= Belleville (play) =

2011 play by Amy Herzog

Belleville is a play from American playwright Amy Herzog. Commissioned by Yale Repertory Theatre, the play premiered at the company in October 2011. It has been produced extensively across the US and UK, and Anne Kaufmann directed the production in its 2013 off-Broadway debut. The off-Broadway production was a New York Times Critics' Pick, with Charles Isherwood of the Times describing the play as "extraordinarily fine." Kaufmann received a nod for the Lucille Lortel Award for Outstanding Director, while Ben Stanton was nominated for Outstanding Lighting Design. The play also received a 2013 Drama Desk Award nomination for Outstanding Play, while Maria Dizzia was nominated for Outstanding Actress in a Play for her portrayal of Abby.

== Plot ==
The play follows a young American ex-pat couple living in the up-and-coming Belleville neighbourhood of Paris. Abby is an actor-turned-yoga-instructor, while Zack is doing AIDS research with Doctors Without Borders, but their life abroad is filled with conflict. Belleville examines a marriage fraying at the seams and coming undone with unflinching honesty and truth.

== Canadian production ==
The Company Theatre (TCT) brought Herzog's play to Toronto's Berkeley Street Theatre in 2014 in association with Canadian Stage. Helmed by regular TCT collaborator and director Jason Byrne, the show starred TCT co-Artistic Director Allan Hawko in the role of Zack, with Christine Horne returning to TCT to take on the role of Abby. Rounding out the cast as Abby and Zack's Senegalese landlords, Alioune and Amina, are Dalmar Abuzeid and Marsha Regis in their TCT debuts.

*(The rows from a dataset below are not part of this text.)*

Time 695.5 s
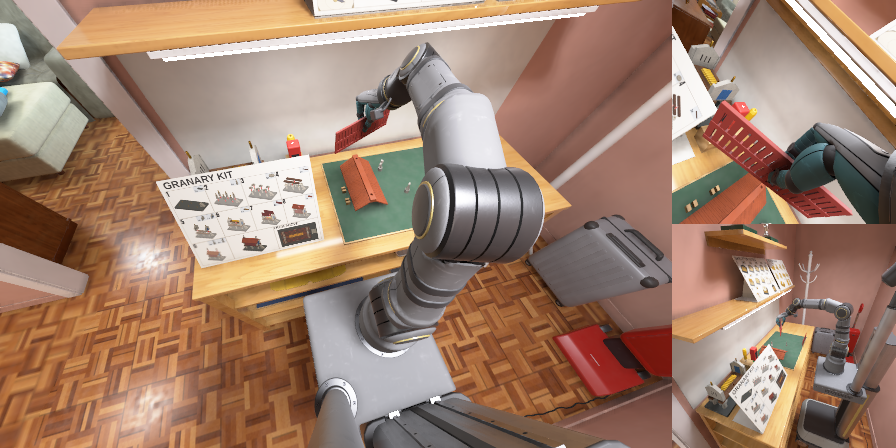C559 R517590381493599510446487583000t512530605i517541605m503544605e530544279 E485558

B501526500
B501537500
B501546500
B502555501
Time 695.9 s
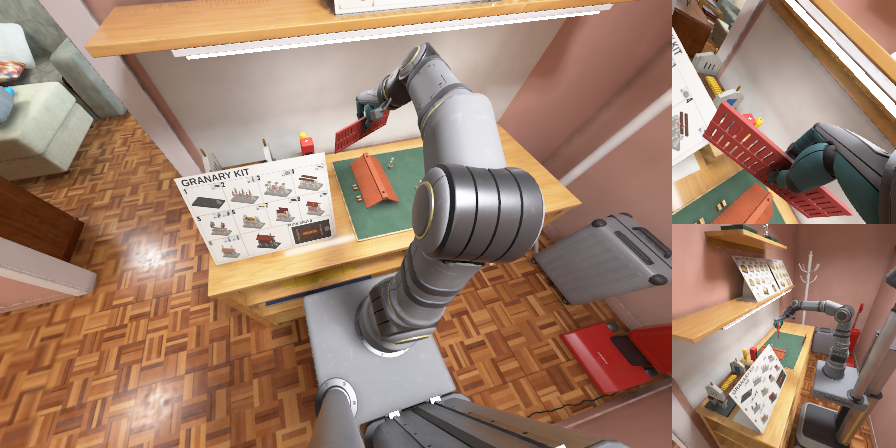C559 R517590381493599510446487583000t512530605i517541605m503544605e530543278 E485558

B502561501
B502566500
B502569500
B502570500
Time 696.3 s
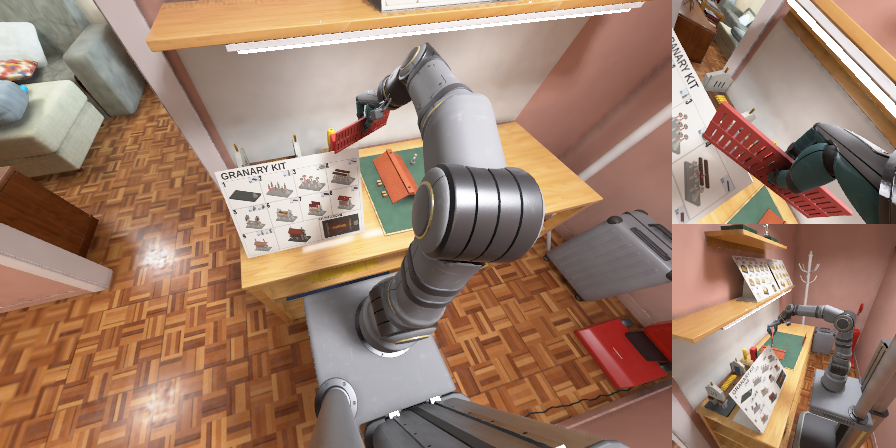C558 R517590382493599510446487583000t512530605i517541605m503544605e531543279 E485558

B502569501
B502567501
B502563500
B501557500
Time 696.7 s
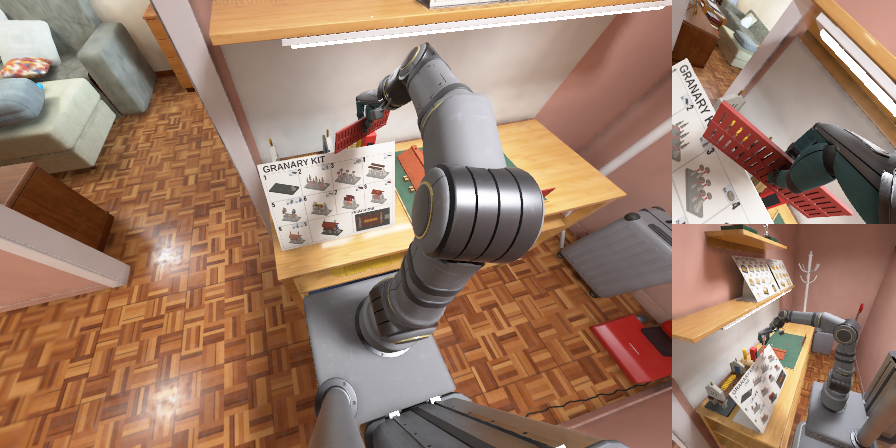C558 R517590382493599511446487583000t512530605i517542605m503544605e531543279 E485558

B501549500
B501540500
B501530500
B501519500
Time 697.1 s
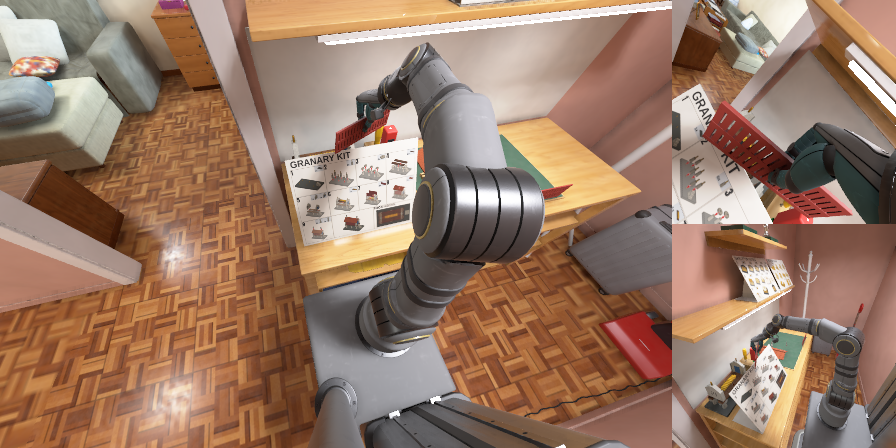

Belleville marked Hawko's first return to the theatre since 2009, when he trod the boards in TCT's production of Festen.

The creative team included both new and returning TCT collaborators. Yannik Larivée designed the production's costumes and set, while Kevin Lamotte joined the team as the lighting designer. Richard Feren, the sound designer from TCT's production of The Test (2011), took on both sound design and musical composition, while stage manager Michael Sinclair returned for his second stint with the company.